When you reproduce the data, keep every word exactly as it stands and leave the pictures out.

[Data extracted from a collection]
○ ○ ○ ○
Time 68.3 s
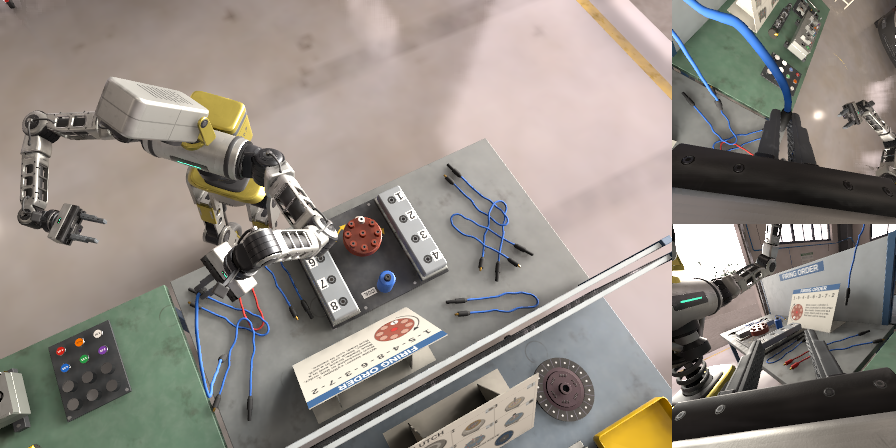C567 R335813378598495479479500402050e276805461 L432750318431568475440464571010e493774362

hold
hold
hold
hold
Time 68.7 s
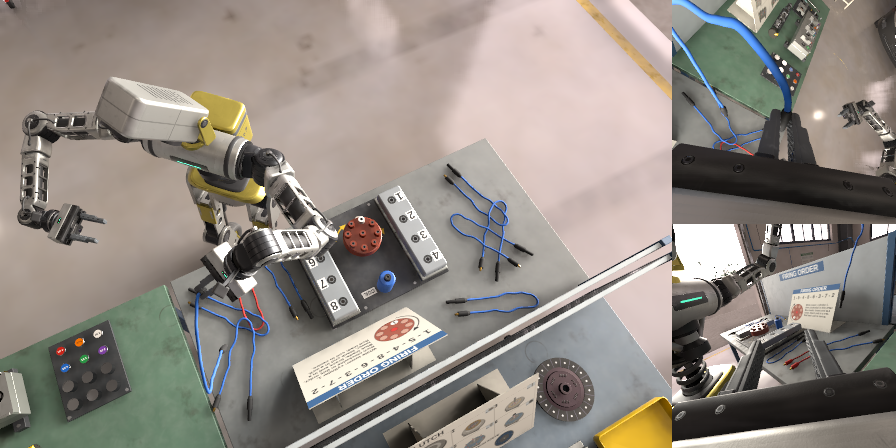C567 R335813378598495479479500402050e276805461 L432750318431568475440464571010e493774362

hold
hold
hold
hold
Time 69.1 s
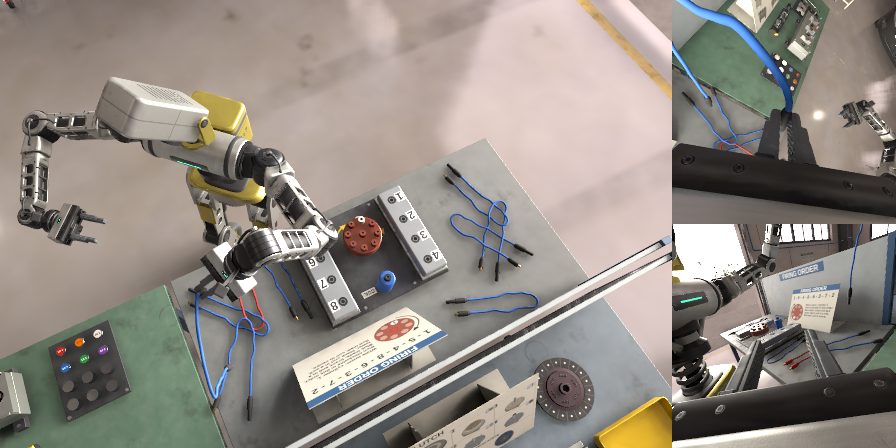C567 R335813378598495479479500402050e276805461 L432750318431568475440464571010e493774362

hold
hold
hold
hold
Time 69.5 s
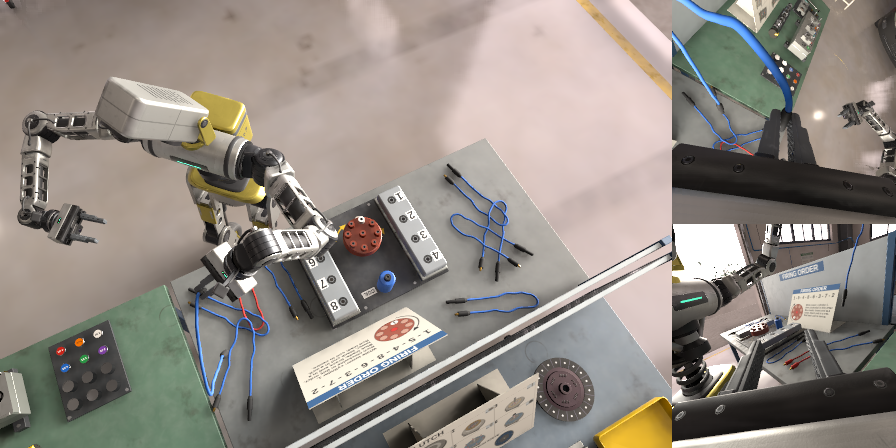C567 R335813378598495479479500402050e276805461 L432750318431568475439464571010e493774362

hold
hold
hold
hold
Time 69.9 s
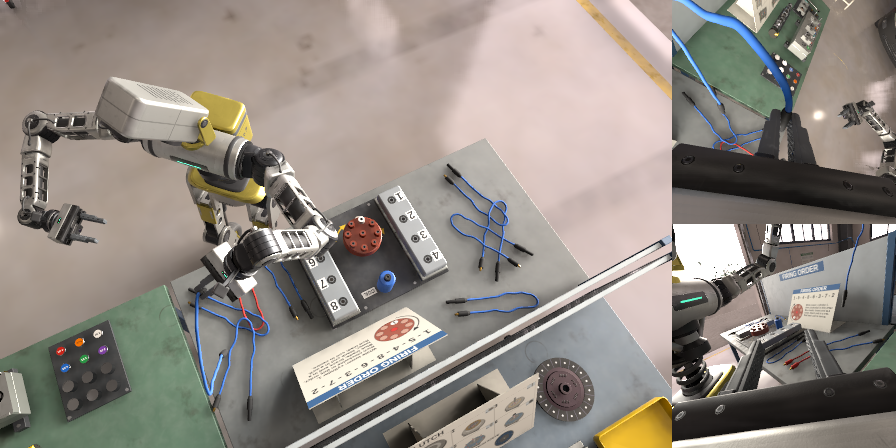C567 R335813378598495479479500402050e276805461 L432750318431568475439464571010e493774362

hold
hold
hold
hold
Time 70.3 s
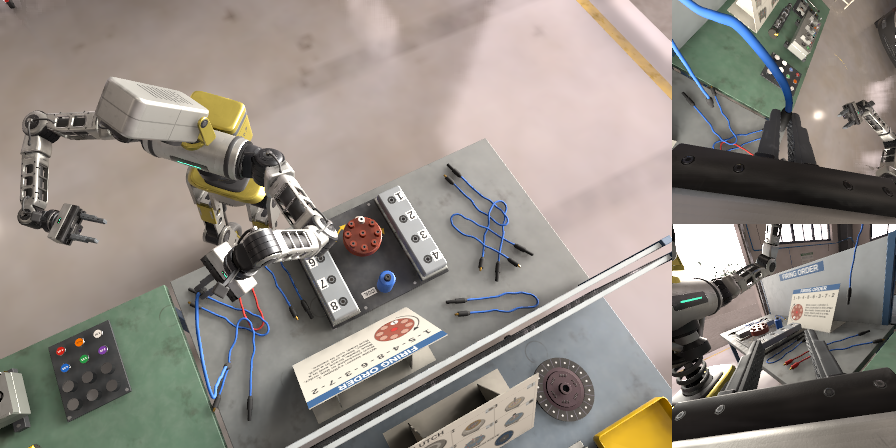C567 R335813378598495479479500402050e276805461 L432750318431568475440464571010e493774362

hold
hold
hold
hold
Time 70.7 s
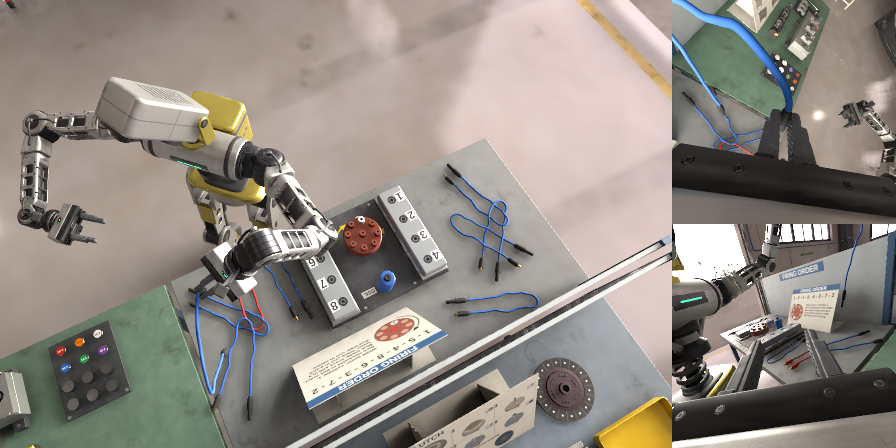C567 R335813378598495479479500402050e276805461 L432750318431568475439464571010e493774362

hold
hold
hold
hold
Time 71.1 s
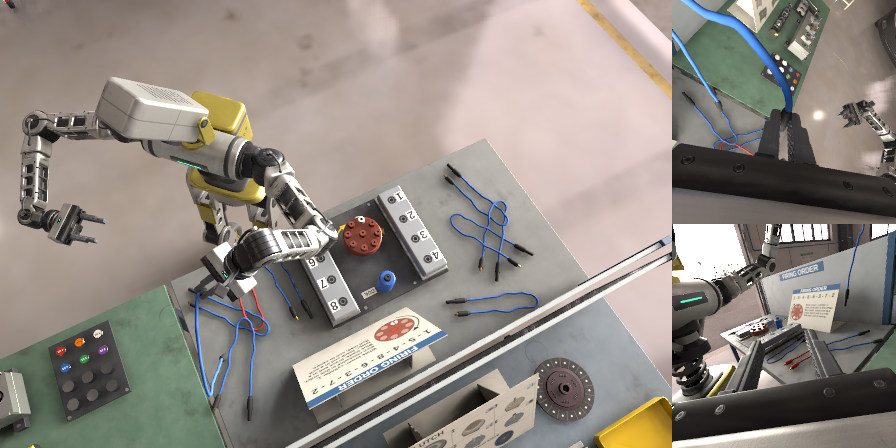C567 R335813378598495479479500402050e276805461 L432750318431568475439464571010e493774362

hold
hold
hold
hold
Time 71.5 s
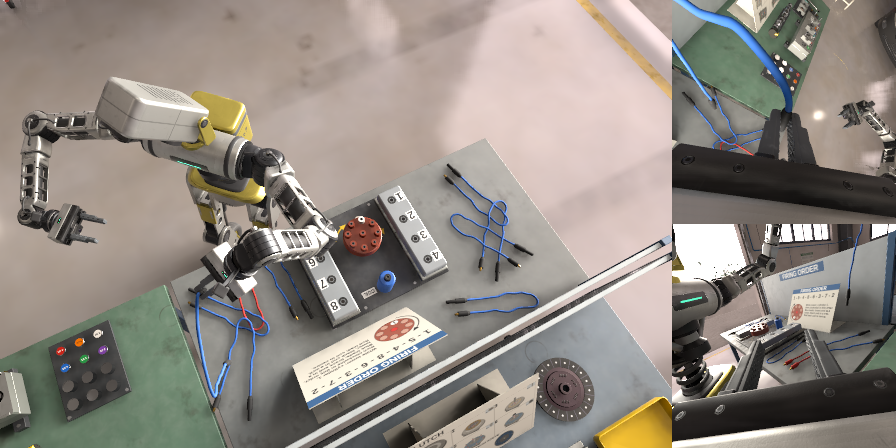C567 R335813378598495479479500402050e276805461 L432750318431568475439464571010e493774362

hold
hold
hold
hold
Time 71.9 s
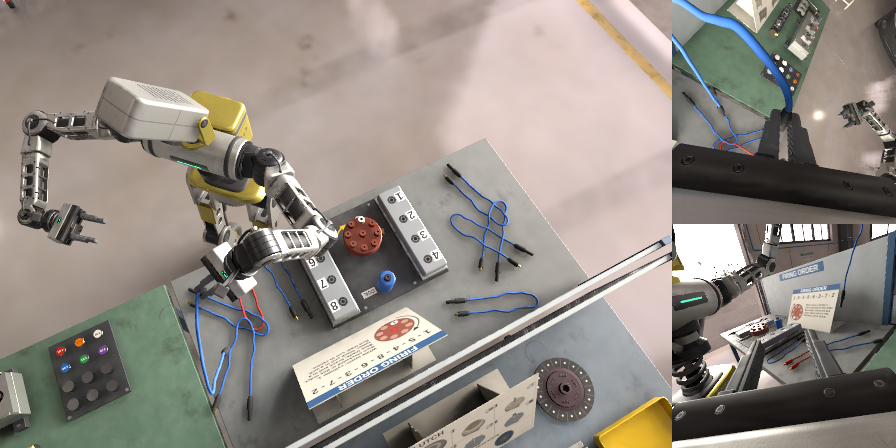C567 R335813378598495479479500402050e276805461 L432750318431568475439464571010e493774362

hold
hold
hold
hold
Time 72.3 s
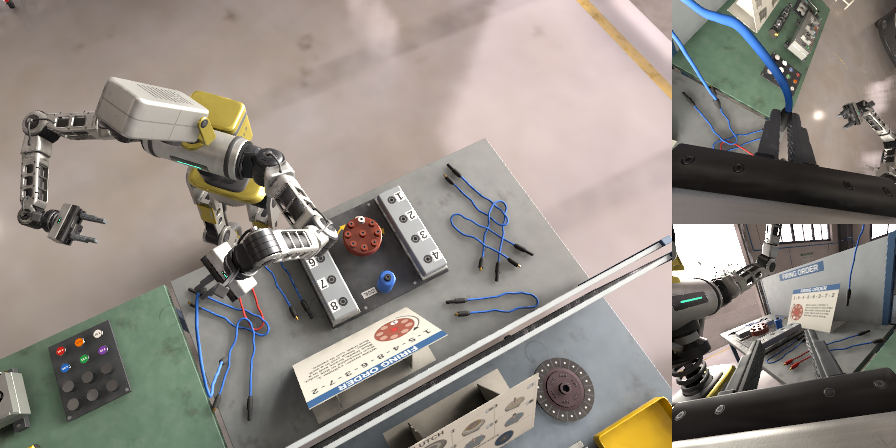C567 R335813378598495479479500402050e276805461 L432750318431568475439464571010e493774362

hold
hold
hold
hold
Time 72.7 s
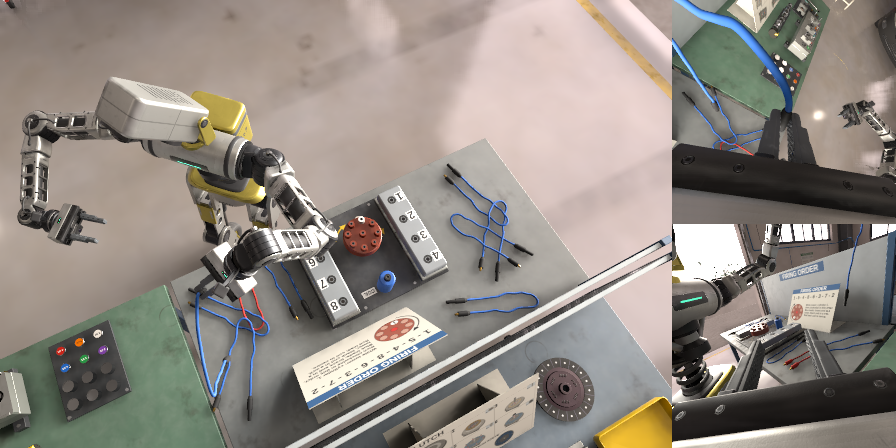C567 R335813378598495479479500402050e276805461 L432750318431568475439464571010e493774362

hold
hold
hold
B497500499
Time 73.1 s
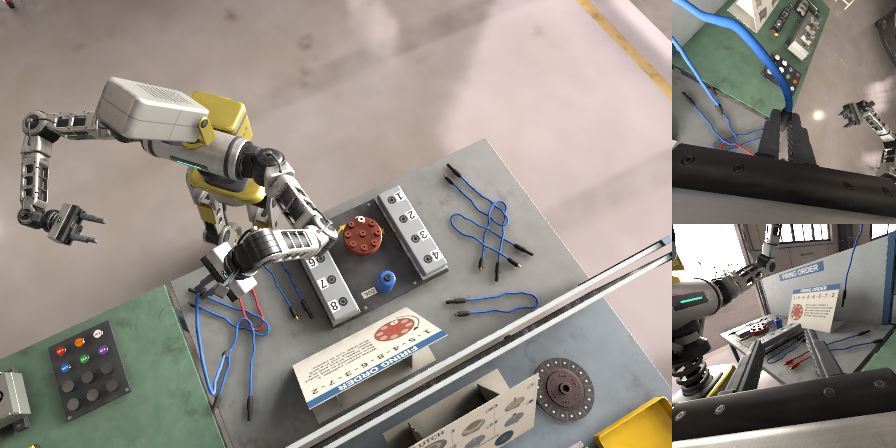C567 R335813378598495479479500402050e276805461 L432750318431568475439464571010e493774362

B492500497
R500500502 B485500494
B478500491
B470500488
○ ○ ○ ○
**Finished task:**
Time 68.3 s
C567 R335813378598495479479500402050e276805461 L432750318431568475440464571010e493774362

hold
hold
hold
hold
Time 68.7 s
C567 R335813378598495479479500402050e276805461 L432750318431568475440464571010e493774362

hold
hold
hold
hold
Time 69.1 s
C567 R335813378598495479479500402050e276805461 L432750318431568475440464571010e493774362

hold
hold
hold
hold
Time 69.5 s
C567 R335813378598495479479500402050e276805461 L432750318431568475439464571010e493774362

hold
hold
hold
hold
Time 69.9 s
C567 R335813378598495479479500402050e276805461 L432750318431568475439464571010e493774362

hold
hold
hold
hold
Time 70.3 s
C567 R335813378598495479479500402050e276805461 L432750318431568475440464571010e493774362

hold
hold
hold
hold
Time 70.7 s
C567 R335813378598495479479500402050e276805461 L432750318431568475439464571010e493774362

hold
hold
hold
hold
Time 71.1 s
C567 R335813378598495479479500402050e276805461 L432750318431568475439464571010e493774362

hold
hold
hold
hold
Time 71.5 s
C567 R335813378598495479479500402050e276805461 L432750318431568475439464571010e493774362

hold
hold
hold
hold
Time 71.9 s
C567 R335813378598495479479500402050e276805461 L432750318431568475439464571010e493774362

hold
hold
hold
hold
Time 72.3 s
C567 R335813378598495479479500402050e276805461 L432750318431568475439464571010e493774362

hold
hold
hold
hold
Time 72.7 s
C567 R335813378598495479479500402050e276805461 L432750318431568475439464571010e493774362

hold
hold
hold
B497500499
Time 73.1 s
C567 R335813378598495479479500402050e276805461 L432750318431568475439464571010e493774362

B492500497
R500500502 B485500494
B478500491
B470500488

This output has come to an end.